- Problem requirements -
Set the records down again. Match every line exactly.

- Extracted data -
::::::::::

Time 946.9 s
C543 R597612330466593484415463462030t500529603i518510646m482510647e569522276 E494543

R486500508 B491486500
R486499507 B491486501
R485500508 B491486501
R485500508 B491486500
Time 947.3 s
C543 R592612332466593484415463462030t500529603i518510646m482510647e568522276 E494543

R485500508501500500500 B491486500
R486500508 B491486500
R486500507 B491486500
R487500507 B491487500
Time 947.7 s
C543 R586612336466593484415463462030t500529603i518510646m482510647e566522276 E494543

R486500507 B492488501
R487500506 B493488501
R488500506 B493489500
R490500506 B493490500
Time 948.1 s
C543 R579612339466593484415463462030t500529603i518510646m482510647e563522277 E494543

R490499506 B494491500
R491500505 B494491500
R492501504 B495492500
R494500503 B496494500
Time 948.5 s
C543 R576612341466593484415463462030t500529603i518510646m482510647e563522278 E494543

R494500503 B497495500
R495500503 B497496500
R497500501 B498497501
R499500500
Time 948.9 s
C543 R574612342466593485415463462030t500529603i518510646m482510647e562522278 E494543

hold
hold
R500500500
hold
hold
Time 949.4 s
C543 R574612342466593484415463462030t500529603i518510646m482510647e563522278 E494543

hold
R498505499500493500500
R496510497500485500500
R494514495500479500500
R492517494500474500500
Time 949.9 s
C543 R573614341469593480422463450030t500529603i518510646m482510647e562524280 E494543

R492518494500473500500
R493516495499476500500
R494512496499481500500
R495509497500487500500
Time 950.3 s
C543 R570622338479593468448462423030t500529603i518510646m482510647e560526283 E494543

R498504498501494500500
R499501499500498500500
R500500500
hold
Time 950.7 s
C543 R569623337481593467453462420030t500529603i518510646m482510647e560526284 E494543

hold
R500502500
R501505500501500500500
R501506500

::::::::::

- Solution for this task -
Time 946.9 s
C543 R597612330466593484415463462030t500529603i518510646m482510647e569522276 E494543

R486500508 B491486500
R486499507 B491486501
R485500508 B491486501
R485500508 B491486500
Time 947.3 s
C543 R592612332466593484415463462030t500529603i518510646m482510647e568522276 E494543

R485500508501500500500 B491486500
R486500508 B491486500
R486500507 B491486500
R487500507 B491487500
Time 947.7 s
C543 R586612336466593484415463462030t500529603i518510646m482510647e566522276 E494543

R486500507 B492488501
R487500506 B493488501
R488500506 B493489500
R490500506 B493490500
Time 948.1 s
C543 R579612339466593484415463462030t500529603i518510646m482510647e563522277 E494543

R490499506 B494491500
R491500505 B494491500
R492501504 B495492500
R494500503 B496494500
Time 948.5 s
C543 R576612341466593484415463462030t500529603i518510646m482510647e563522278 E494543

R494500503 B497495500
R495500503 B497496500
R497500501 B498497501
R499500500
Time 948.9 s
C543 R574612342466593485415463462030t500529603i518510646m482510647e562522278 E494543

hold
hold
R500500500
hold
hold
Time 949.4 s
C543 R574612342466593484415463462030t500529603i518510646m482510647e563522278 E494543

hold
R498505499500493500500
R496510497500485500500
R494514495500479500500
R492517494500474500500
Time 949.9 s
C543 R573614341469593480422463450030t500529603i518510646m482510647e562524280 E494543

R492518494500473500500
R493516495499476500500
R494512496499481500500
R495509497500487500500
Time 950.3 s
C543 R570622338479593468448462423030t500529603i518510646m482510647e560526283 E494543

R498504498501494500500
R499501499500498500500
R500500500
hold
Time 950.7 s
C543 R569623337481593467453462420030t500529603i518510646m482510647e560526284 E494543

hold
R500502500
R501505500501500500500
R501506500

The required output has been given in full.